In the 15 periods in which both approaches survived, buy-and-hold left retirees with an average of $1.9 million after 40 years, while timing left them with an average of $3.8 million.

In the 11 periods in which both timing and buy-and-hold ran out of money (this included most of the periods that started after 1960), buy-and-hold lasted an average of 12 years, while timing lasted an average of 24 years.

Our conclusion: If you’re going to take out 6 percent, adjusted for real inflation, this simple timing system was far superior to buying and holding. But in 11 periods, timing still couldn’t avoid exhausting a portfolio.

So we took one more step toward being conservative and assumed a 5 percent withdrawal rate, adjusted for actual inflation. Many academic studies of portfolios have concluded that 5 percent is a “safe” rate to draw from a retirement portfolio. But that wasn’t true if retirees used buy-and-hold and the withdrawals were adjusted for inflation.

Just as before, we found only one period out of 35 in which the buy-and-hold portfolio did better than the timed one. Timing survived every period that lasted 40 years. Buy-and-hold ran out of money in four of those periods.

In the 40-year periods in which it survived, buy-and-hold left retirees with an average of $2.5 million after 40 years. In the 40-year periods in which timing survived, it left an average of $4.3 million.

We realize this study does not lead to any prescribed course of action that’s guaranteed to make retirees happy and wealthy. Life simply is not that simple. But here are a few useful conclusions to come out of this work:

  • Whatever withdrawal rate you choose, market timing is likely to make your money last longer than a simple buy-and-hold approach.

  • Timing is also likely to allow you to leave a larger legacy to your children or your favorite charities.

  • Timing’s lower volatility is likely to let you live through your retirement years with less anxiety.

  • With timing, you’ll be less likely to have to downgrade your lifestyle.

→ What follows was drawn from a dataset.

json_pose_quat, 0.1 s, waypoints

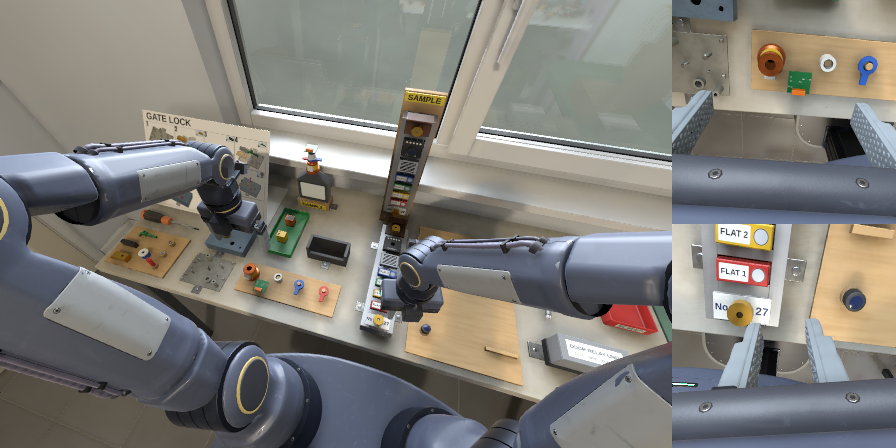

Here are a few final thoughts.

Most retirees and soon-to-be-retirees that we know have four big financial concerns. They want an adequate standard of living. They don’t want to run out of money. They don’t want inflation to rob them of their purchasing power. And they want to have something left at the end for a legacy to their children, their favorite charities or other heirs.

I’m convinced that market timing will help with each of those objectives.

But unfortunately, you will never find a guaranteed way to accomplish them all. These four objectives sometimes compete with each other. You can leave a legacy if you live like a miser. You can live high on the hog for awhile if you are willing to take the risk of outliving your money. You can start out with an ambitious rate of withdrawal if you aren’t worried about inflation.

But unless you have a vast amount of money, you’ll probably have to juggle these competing goals. That’s just the way it is.

I think you’re more likely to be satisfied and happy in retirement if you accept the fact that life is uncertain by its very nature.

Here’s my parting advice: Whether or not you use market timing, do your best to take the point of view that no matter how well you set up your retirement, somewhere along the way you may have to change your plans to adapt to circumstances that you can neither predict nor control.

That’s a youthful attitude, and I recommend it to you.